I hate speaking in public. I really hate it. If you’ve ever been to one of my readings, you know that I’m usually three or four Ketal One and soda’s in before I can even approach the stage. This is because it terrifies me to climb up there and have everyone looking back at me, expectant when there’s so much room for error. I could die, for example, and piss my pants in front of everyone. The story could fall flat, or in the case of a storytelling event, I could completely black out and forget the story. But, at the same time, I like sharing things that I write in front of people because you get instant feedback on the story. If the audience is supposed to laugh but doesn’t, something needs to be fixed. If they laugh when you wanted to, it’s worth like a decade of validation. You see the conundrum (and how desperate I am for approval. Thanks, dad!).
So, for 2018, I decided that this year would be the year of doing things that scare the shit out of me. My therapist thinks it’s a good idea, too. In our last session, she said something about “cognitive behavioral therapy” and “exposure therapy” and then she called me brave. I smiled and stared at her, wondering what it would be like to curl up in the fetal position on her lap.

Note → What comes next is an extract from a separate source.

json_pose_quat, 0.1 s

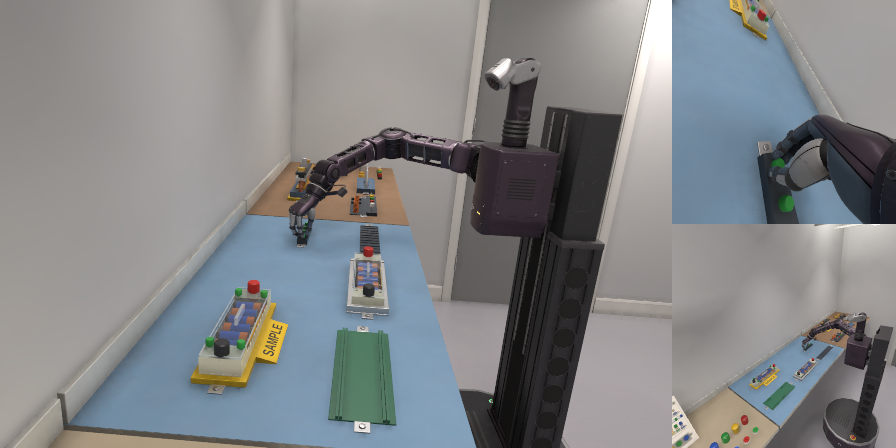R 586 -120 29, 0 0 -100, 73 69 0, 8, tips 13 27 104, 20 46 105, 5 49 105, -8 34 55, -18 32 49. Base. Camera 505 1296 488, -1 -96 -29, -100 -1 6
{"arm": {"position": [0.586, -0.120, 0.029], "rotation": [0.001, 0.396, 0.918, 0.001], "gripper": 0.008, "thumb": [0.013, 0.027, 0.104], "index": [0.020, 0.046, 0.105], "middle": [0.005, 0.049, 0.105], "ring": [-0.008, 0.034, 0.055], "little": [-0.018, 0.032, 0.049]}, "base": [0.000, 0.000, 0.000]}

Then, things got weird. I went to see the newest Star Wars and out of nowhere, I got super inspired. I mean, I like Star Wars A LOT but I’m not crazy about it. But for some reason, be it the storyline, that badass female character, the cinematography, the acting, something made the hair on my arms stand up. I felt this strange motivation inside of me to just do bigger things. And the next day, I signed up for an acting class at the university. I figured if I can make an ass out of myself in front of strangers on the regular, I can probably get up on stage and tell a story without dying. So far, I’m on week three and every class is terrifying and I get really grossly sweaty just walking in, but I am getting less afraid, week by week, a little bit at a time. Almost everyone in the class is 18 years old. And I was expecting something really terrible, but it turns out that kids nowadays are so much cooler than when I was growing up. They don’t make eyes at each other or tease other kids. They say things like, “as a privileged white woman, I feel that the scene is like this.” And I’m just floored by how smart and aware they all seem to be. You guys, we don’t have anything to worry about. The next generation is going to fix everything.
Also, on January 22, I told a story at a Moth Slam in Park City during Sundance. I spent the week before memorizing my five-minute story obsessively. I must have read it 100 times, but regardless, I couldn’t get it right. The morning of, I saw my therapist and she gave me great advice. She said, “your goal should not be to be perfect, or even good. Your goal is just to show up. That’s it. Anything you do on top of that is a bonus.” On the night of the slam, my husband took me up to Park City and I shook the entire time. My palms were ice cold and I felt like I might shiver out of my own skin. My jaw hurt from being clenched so unbearably tight. We arrived early so we had a drink at Wasatch Brewery, next to Sundance T.V. where the Moth event would be held. That helped slightly. F, my husband, kept trying to talk to me but I couldn’t talk. I concentrated on sipping my wine and holding myself together. We went to the Moth event and I got another glass of wine. And for a minute, I thought, I don’t need to put my name in the hat to tell my story. I showed up. That’s enough. But then I finished most of my glass and thought, fuck it. If I get up there and freeze, I’ll just shrug, go “nope,” and walk off stage. I can laugh about it later. This eased the tension a little. I put my name in the hat and sat down, waiting for the show to start.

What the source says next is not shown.